The Red Garden - Page 58/83

“I don’t care. I’m in love,” Tessa remarked stubbornly. “Someday I’m going to get in a car and drive across the country to California and find him.”

“That’s far, honey,” Ava said wistfully. “By that time Jack Kerouac will be dead if he keeps living the way he does.”

“ ‘Tiger, tiger burning bright.’ ” Whenever Tessa wasn’t quoting Kerouac she was quoting Blake. Songs of Innocence and Experience was the next thing she tried to unload on Carla, also gone unread, although Carla had skimmed a few pages for appropriate quotes. Tessa told Carla that when she and Jack Kerouac had a child together, they would name it Blake, whether it was a boy or a girl. “It’s better to burn out beautifully when you’re young.”

Ava got a funny look on her face when she heard her daughter say that, as if she’d thought similarly once, and had lived that way, and was only now realizing the flaws in such a philosophy.

WHEN THE GIRLS went down to the Eel River, Tessa confided that even though her mother joked around, she’d been terribly wounded in love.
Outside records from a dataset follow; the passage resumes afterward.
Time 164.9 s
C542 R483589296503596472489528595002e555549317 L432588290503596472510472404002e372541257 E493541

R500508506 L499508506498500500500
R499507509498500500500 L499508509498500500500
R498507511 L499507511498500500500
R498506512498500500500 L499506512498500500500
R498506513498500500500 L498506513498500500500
They’d come to Blackwell to start a new life after the mess of the divorce. Frankly, there had been a few men since then, but it never worked out. Her mother always chose the wrong ones. Tessa hadn’t bothered to change out of her slip to go to the river. She’d merely added plastic flip-flops and a brimmed straw hat, and she looked like a fashion plate.
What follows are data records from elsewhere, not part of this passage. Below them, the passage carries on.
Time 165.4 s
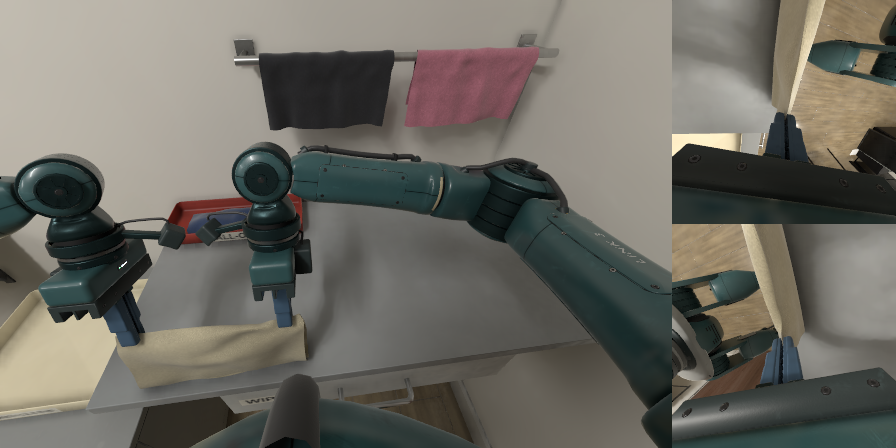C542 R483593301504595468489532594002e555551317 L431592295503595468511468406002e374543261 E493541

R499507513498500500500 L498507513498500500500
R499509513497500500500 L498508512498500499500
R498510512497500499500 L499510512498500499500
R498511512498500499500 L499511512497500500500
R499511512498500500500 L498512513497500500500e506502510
Tessa and Carla spent most of their days lying on beach towels, using baby oil to improve their tans, although Carla had fair and irritable skin that burned to a crisp. Carla would reveal juicy bits of gossip about everyone in town as they baked in the sun, adding a few invented details to make life in Blackwell more interesting. The girls who never included Carla were turned into sluts, kleptomaniacs, and runaways. It wasn’t payback, not really. They were more interesting that way. Carla’s brother, Johnny, who worked at the gas station and was known for speeding around town like a demon on his motorcycle and getting into fights at the Jack Straw Bar and Grill for no particular reason, became a haunted loner in the telling of his story. Carla presented him as a deep, moody young man à la Jack Kerouac, rather than a self-centered lout who insisted that Carla not speak to him when she ran into him because he didn’t want to be seen with her. At least when Carla spiced up the truth, she had something to say that held Tessa in thrall, even if it was a lie.
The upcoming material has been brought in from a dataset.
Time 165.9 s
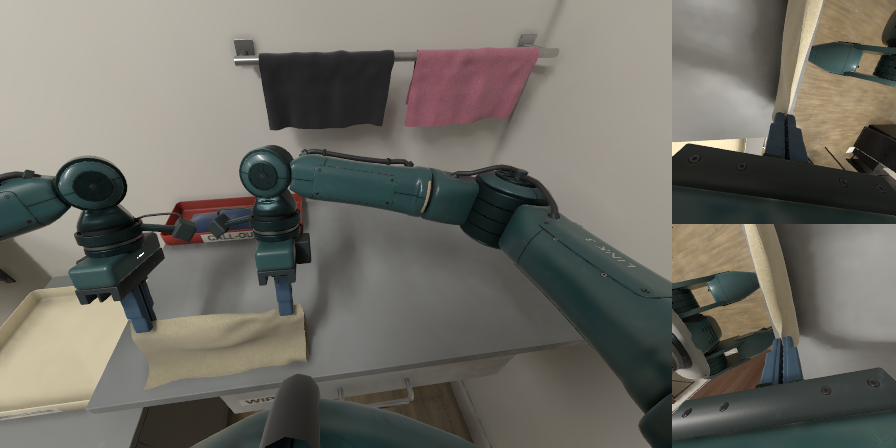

The homespun village lore about Blackwell was probably lies as well, invented by the town’s forefathers, but the stories seemed interesting to an out of towner. Carla told all the old tales she’d heard since she was a child. There were the museum bats coming to life, and the rumor that Johnny Appleseed had passed through town, and, perhaps most interesting, the little ghost girl who wandered along the banks of the Eel River. They called her the Apparition and said she was searching for her sister. Whoever spied her on a summer’s evening would be lucky in love. Tessa adored Blackwell and all its stories. She loved the countryside and declared the Eel River to be a state treasure, one of the wonders of Massachusetts. She wished Jack Kerouac could see it, how the sunlight glinted over the green water, how the cattails grew so tall. She said that when the weather got hotter in late summer they would swim the length of the river. Carla agreed even though after a lifetime in Blackwell she had never done more than wade in the shallows. She had a wicked fear of eels.

AFTER THE COOPERS had been in town for a while, rituals were slowly established for the girls: breakfast, then suntanning at the river, then back to the cottage for supper. Usually they had macaroni or hamburgers, comfort food, all delicious, but it was Ava’s desserts that were truly amazing. That first week she made one of her Seven Deadly Sins cakes—devil’s food for greed. Each night thereafter there was a large gooey piece for dessert. It was the kind of cake that could make you want things you hadn’t even known existed. It made you yearn for more, especially when the last piece of cake was shared and devoured. Too soon the twilight would begin to turn into darkness and it would be time for Carla to go. Tessa always walked her halfway home through the woods. There were fireflies glinting in the underbrush, and branches broke beneath their feet. The girls usually took to whispering. They made up stories about what had happened in these same woods in days gone by. They imagined the pioneer women who had traipsed through the snow, and the strong men who had planted all the apple trees in town. There was also a ghost said to haunt these woods as well, the sister of the river ghost. People said she’d left town in the middle of the night with her beloved, but had always yearned to come home for she knew that her little sister searched for her from beyond the grave. Locals swore that if you saw her, there’d be a journey in your future.